C’est un sujet intéressant. Je vais régulièrement à Lombok et à
Bali, franchement de plus en plus à Lombok, de moins en moins à
Bali.
Bali l’île bénie des dieux ? Quels dieux seraient asez aveugles pour bénir encore cette île, ou alors il y a un sacré boulot.
Certains ont peut-être vu le reportage «
Bali en danger » diffusé il y a quelques mois sur France5. Il me semble que depuis longtemps déjà
Bali est en danger, la circulation y est anarchique, les infrastructures insuffisantes, les ordures non traitées, la nature saccagée par des constructions dans tous les sens. C’est bien simple un joli petit hôtel qui, il y a trois avait « vue sur rizières » dans
Ubud a aujourd’hui vue sur...le mur du voisin qui a acheté la rizière en face pour en faire un énième hôtel avec vue sur rizière. Et avec tout cet apport de touristes et cette mane financière les balinais ne sont même pas foutus de refaire leurs routes ou les trottoirs d’
Ubud pleins de trous et chausse-trapes dangereuses la nuit lors des fréquentes coupures d’électricité. Ils préfèrent s’en mettre plein les poches (ah il y a de la corruption dans ce pays ???). Les étrangers ne sont pas exempts de reproches, en particulier ces promoteurs sans vergogne qui font rêver des petits investisseurs en leur proposant des terrains de quelques mètres carrés et des maisons sommaires pour 5 fois leur valeur. Effectivement cela fait rêver le gogo qui imagine sa maison de carte postale, mais quelle désillusion à l’arrivée. Coincée entre quatre murs, leur maison ne bénéficiera d’aucun panorama sur la nature environnante (en reste-t-il d’ailleurs ?) et ne résistera guère au temps, surtout s’ils n’y habitent pas en permanence. Illusions, illusions.
Cela dit les touristes ne sont guère exigeants.
Je dînais l’autre soir dans un de ces innombrables restaurants sur la plage de
Jimbaran, tous bondés. Joli emplacement, les pieds dans l’eau mais les narines dans le kérosène. En effet, la piste d’envol de
Denpasar est située à quelques centaines de mètres à peine et lorsque les avions décollent en mettant plein gaz ils libèrent des quantites confortables de gaz d’échappement. Croyez-vous que cela trouble nos dîneurs ? Pas le moins du monde. Moi, cela m’écoeure.
Et puis faire autant de kilomètres pour se retrouver entre deux shopping-mall, un bar karaoke ou à gogo-dancer (coincé entre deux Russes) et une discothèque à péripatéticiennes de
Jakarta, très peu pour moi. J’aime trop la nature et le calme.
Heureusement il y a beaucoup de coins charmants dans
Bali si l’on sort de cette côte Sud et qu’on va se perdre dans les petites routes de campagne. Mais années apres années l’étau se resserre.

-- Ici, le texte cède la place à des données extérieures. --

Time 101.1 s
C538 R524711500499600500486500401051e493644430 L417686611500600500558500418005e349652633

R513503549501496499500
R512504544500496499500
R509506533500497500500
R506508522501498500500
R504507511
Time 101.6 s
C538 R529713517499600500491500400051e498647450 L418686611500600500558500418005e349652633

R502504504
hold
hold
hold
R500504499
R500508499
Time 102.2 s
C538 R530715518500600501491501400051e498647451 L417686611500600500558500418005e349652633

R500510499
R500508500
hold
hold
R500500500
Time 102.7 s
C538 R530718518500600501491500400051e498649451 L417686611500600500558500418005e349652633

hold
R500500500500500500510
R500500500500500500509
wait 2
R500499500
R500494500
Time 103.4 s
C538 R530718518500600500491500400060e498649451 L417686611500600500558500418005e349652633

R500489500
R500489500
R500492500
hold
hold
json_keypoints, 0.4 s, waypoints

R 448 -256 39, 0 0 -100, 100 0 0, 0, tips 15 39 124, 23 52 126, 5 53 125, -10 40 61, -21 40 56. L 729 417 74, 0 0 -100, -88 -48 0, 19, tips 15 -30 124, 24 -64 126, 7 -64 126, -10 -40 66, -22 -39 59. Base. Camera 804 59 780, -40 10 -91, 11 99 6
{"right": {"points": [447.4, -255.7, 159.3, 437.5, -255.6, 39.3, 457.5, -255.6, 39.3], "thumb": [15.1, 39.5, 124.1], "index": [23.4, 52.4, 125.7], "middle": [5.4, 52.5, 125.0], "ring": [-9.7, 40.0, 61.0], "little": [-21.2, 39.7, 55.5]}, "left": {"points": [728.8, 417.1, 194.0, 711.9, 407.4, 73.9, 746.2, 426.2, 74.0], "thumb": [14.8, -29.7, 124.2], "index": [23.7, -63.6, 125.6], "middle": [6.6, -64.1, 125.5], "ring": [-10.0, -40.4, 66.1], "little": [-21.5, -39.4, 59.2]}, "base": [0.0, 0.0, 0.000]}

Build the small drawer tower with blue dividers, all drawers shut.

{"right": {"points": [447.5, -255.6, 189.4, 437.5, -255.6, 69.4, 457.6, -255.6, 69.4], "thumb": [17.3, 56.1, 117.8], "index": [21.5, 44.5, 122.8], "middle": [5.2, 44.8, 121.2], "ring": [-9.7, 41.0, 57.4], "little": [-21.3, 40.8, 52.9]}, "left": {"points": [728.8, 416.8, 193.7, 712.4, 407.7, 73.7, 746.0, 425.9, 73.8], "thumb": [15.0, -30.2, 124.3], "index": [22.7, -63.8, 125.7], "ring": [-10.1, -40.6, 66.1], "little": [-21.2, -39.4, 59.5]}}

Le tourisme marchand de sommeil l’emporte sur le tourisme respectueux de l’environnement.
Pour moi le sud de Lombok a encore ce charme désuet qu’avait le sud de
Bali il y a 30 ans (il suffit de voir les photos « d’époque » publiées régulièrement dans « La Gazette de
Bali », c’est à ne pas y croire). La mutation a eu lieu en moins de 20 ans.
Les paysages du Sud Lombok sont grandioses, les plages de sable blanc totalement désertes sur des kilomètres, les vagues de surf splendides, les paysages decouverts à cheval, époustouflants. Et elles sont à 20 minutes de vol à peine de
Bali. Encore faut-il savoir où aller et préférer le Sud au Nord. Ca c’est très personnel.
Mais pourquoi les touristes ont ce sens animal de l’attroupement et regroupement ? Auraient-ils peur de ce pays accueillant ? En se précipitant tous sur ces fragiles îlots, ils reproduisent aux Gilli’s les mêmes modèles qu’à
Bali : cosntructions partout, bars, discothèques et pas d’eau potable pour les innombrables piscines. Parle-t-on ici des ordures rejettées à la mer et qui finiront bien un jour par revenir sur la plage ou s’accrocher au corail ? Si on aime faire la fête, les stations balnéaires fréquentées, il faut aller aux Gilli’s, si on aime les coins sauvages et reculés, il faut clairement préférer le Sud. D’autant que le nouvel aéroport va rendre le sud plus accessible dans le courant de l’année prochaine.
Le tourisme n’est-il pas censé mettre en valeur en pays plutot que le détruire à petit feu ?
Moi je préfère la solitude de celui qui se recule pour mieux regarder. Les paysages sauvages et préservés du Sud Lombok me conviennent parfaitement pour me plonger dans un bon livre ou laisser mon regard flotter sur l’immensité.